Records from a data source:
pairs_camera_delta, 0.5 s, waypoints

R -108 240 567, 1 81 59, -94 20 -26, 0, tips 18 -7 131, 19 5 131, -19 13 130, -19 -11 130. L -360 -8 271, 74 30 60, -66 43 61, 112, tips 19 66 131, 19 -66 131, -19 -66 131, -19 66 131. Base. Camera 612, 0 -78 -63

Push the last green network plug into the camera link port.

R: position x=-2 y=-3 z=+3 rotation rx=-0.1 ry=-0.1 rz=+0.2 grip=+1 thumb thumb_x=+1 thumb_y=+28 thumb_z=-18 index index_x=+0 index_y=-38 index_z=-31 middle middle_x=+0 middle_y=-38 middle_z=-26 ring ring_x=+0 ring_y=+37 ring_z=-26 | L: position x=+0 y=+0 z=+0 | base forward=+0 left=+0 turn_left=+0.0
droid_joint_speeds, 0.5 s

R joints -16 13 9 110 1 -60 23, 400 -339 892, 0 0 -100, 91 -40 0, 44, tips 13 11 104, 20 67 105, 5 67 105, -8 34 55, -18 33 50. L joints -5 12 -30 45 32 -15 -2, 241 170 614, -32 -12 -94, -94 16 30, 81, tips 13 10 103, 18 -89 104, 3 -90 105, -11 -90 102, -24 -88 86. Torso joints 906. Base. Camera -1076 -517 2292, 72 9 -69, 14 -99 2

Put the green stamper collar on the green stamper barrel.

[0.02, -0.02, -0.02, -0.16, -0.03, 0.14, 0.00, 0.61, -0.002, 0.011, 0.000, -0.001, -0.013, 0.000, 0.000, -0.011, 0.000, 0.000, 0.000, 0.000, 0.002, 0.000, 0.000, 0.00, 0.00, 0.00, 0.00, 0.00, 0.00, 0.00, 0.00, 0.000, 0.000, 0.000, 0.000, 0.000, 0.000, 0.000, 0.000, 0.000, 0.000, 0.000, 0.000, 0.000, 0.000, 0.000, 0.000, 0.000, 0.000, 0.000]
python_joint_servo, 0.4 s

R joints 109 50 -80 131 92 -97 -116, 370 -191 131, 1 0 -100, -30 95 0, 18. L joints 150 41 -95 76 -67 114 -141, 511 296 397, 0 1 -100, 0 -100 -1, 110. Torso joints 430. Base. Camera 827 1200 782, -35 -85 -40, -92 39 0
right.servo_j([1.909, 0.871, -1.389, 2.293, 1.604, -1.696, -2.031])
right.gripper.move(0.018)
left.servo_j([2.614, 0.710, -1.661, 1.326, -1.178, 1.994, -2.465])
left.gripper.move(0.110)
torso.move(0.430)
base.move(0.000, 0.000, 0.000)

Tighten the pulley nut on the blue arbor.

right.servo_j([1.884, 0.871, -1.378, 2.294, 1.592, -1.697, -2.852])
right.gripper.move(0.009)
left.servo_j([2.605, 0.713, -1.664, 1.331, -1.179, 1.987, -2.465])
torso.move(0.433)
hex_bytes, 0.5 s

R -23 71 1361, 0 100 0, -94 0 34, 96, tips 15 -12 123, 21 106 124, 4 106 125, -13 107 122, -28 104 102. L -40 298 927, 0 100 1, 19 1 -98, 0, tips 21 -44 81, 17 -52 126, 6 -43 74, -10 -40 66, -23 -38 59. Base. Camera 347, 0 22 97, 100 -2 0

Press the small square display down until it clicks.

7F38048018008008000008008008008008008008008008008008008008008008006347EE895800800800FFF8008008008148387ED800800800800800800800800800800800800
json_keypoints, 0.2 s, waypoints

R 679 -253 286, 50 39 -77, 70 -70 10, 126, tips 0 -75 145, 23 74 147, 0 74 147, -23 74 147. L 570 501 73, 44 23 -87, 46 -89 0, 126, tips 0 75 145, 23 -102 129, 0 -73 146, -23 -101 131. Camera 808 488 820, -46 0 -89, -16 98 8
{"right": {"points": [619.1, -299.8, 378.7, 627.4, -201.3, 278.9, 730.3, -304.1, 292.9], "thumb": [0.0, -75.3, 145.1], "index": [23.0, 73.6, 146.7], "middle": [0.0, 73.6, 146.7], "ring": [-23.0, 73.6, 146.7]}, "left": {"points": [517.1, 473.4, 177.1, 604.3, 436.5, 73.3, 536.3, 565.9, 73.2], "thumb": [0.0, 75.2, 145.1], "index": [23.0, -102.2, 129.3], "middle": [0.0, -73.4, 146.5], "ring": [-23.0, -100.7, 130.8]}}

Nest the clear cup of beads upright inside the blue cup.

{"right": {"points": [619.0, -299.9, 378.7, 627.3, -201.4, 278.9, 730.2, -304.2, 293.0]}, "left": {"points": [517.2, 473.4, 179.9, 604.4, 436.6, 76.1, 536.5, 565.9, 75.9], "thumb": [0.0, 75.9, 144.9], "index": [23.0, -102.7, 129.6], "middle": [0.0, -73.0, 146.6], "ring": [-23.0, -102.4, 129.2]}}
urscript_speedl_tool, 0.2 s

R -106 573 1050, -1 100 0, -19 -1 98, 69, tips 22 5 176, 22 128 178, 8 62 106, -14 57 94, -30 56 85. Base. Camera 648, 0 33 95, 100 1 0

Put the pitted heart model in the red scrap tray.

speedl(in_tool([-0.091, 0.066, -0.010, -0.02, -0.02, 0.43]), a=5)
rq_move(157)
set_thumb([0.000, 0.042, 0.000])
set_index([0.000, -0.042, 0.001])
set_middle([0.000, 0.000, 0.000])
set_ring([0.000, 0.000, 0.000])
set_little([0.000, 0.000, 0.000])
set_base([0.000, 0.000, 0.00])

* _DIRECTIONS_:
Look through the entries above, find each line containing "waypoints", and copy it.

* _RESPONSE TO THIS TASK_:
pairs_camera_delta, 0.5 s, waypoints
json_keypoints, 0.2 s, waypoints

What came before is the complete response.